Sunday, 14 February 2010

379: Golden Chestnuts I

A small selection of jokes which will stand in for all the other occasions when cartoonists and humorists have used the same joke. Not that they’re employing the same joke because they’re necessarily plagiarising each other, or because it’s a simple cliché. But because certain themes and phrases provoke the same reaction, and hence the same joke crops up. So these are intended to be early examples of jokes which are relatively flogged to death over the succeeding decades, since each time the perpetrator thought he was having some ingenious new comic idea. But there is little that is new under the sun.


from “Shel Silverstein in London”
in “Playboy” June 1967

This is the earliest instance of a recurring English joke. And it’s in “Playboy”, an American magazine. Here it has a certain freshness, because it’s contemporary with the subject of the joke, homosexual legalisation in the UK in 1967.

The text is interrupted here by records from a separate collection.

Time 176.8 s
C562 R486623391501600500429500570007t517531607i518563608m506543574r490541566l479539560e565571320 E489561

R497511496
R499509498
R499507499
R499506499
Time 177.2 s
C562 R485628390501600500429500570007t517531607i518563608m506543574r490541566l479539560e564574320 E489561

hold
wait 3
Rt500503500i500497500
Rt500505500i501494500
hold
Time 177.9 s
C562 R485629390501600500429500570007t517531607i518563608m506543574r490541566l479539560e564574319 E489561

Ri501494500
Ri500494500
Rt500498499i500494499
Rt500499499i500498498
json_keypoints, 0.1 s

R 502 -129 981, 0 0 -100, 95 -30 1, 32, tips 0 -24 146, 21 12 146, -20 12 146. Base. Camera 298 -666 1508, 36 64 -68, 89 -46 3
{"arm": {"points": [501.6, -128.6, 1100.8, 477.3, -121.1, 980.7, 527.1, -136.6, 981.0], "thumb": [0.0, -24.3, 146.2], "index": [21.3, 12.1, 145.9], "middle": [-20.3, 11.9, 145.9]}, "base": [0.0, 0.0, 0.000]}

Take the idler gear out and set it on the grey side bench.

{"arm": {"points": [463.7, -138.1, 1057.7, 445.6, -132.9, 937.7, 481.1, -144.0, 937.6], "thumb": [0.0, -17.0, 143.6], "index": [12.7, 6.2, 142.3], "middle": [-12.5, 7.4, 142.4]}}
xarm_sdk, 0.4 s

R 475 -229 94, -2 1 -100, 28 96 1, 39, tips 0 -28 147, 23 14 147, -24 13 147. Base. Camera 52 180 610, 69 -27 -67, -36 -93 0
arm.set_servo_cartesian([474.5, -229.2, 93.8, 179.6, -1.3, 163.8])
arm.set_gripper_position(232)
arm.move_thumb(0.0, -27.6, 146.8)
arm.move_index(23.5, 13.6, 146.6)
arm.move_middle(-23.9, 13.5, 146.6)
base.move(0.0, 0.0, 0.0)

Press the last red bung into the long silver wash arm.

The joke, in its most common form:
A man is emigrating from England. He’s asked why he’s leaving. He replies, “At one time homosexuality was illegal, then it became tolerated, now it’s legal. Blimey, I’m leaving before it becomes compulsory!”

Normally it’s used by slightly bigoted people, and had some frequency in the ‘70s and ‘80s. Trotted out for slightly nostalgic effect nowadays. Here, in just about the earliest instances I can find in print, Silverstein puts it in the mouth of a gay man, which rather heightens the militant effect of the joke.